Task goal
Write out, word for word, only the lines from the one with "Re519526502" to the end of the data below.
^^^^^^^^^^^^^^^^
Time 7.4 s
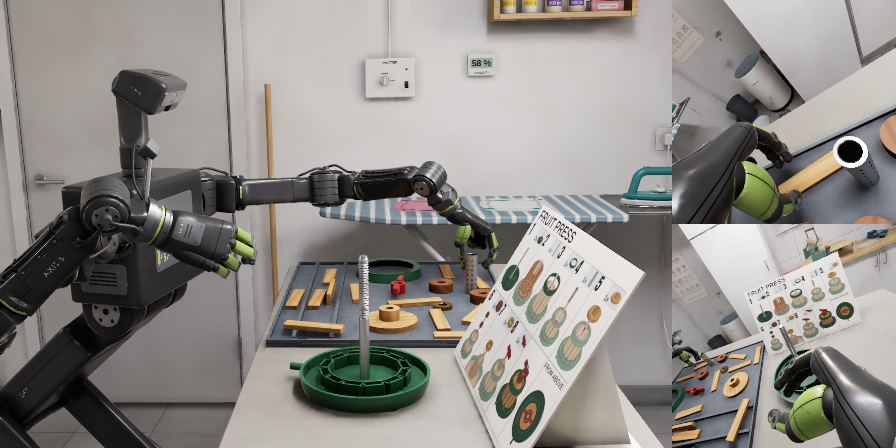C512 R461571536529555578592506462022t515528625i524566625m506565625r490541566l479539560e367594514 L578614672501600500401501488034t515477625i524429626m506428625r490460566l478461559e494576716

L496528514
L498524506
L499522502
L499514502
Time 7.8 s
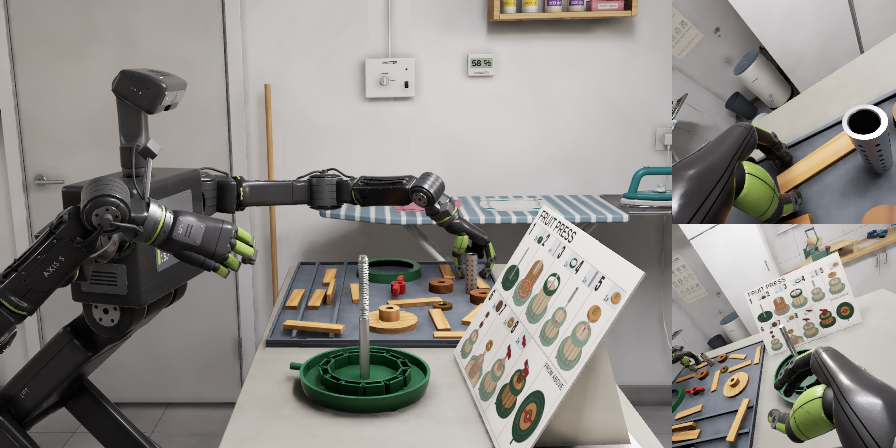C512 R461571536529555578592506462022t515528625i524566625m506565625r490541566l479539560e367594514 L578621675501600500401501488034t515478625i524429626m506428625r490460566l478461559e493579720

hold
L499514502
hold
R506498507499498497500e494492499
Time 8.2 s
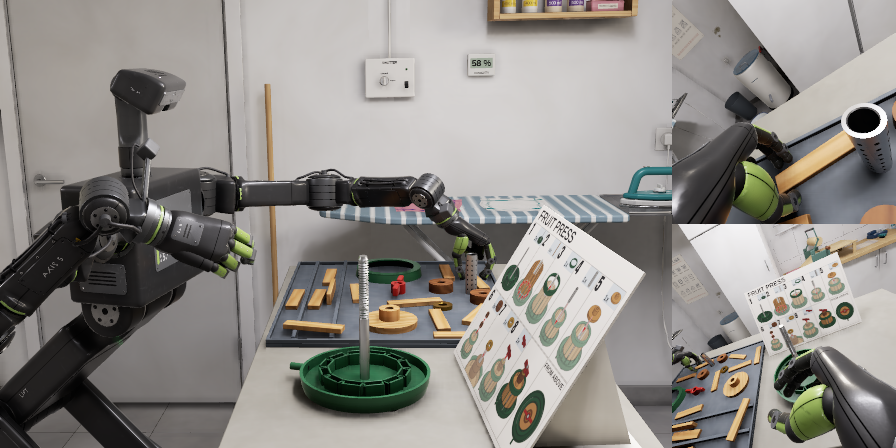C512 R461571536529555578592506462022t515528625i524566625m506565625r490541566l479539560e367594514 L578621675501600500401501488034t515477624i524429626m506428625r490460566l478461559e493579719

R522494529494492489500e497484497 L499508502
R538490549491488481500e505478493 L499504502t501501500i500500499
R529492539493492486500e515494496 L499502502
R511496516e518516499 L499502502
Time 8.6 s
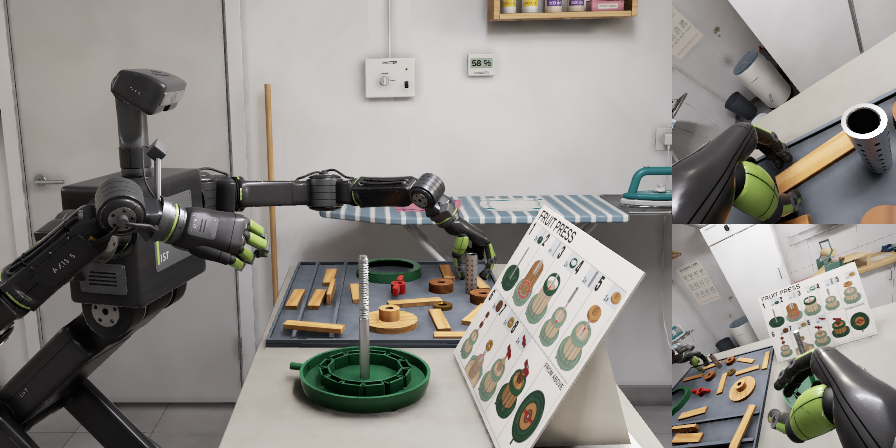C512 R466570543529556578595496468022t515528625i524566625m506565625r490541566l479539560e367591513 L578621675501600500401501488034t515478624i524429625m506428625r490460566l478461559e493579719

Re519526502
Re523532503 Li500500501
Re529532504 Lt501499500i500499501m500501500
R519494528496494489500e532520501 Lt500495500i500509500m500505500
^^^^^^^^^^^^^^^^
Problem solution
Re519526502
Re523532503 Li500500501
Re529532504 Lt501499500i500499501m500501500
R519494528496494489500e532520501 Lt500495500i500509500m500505500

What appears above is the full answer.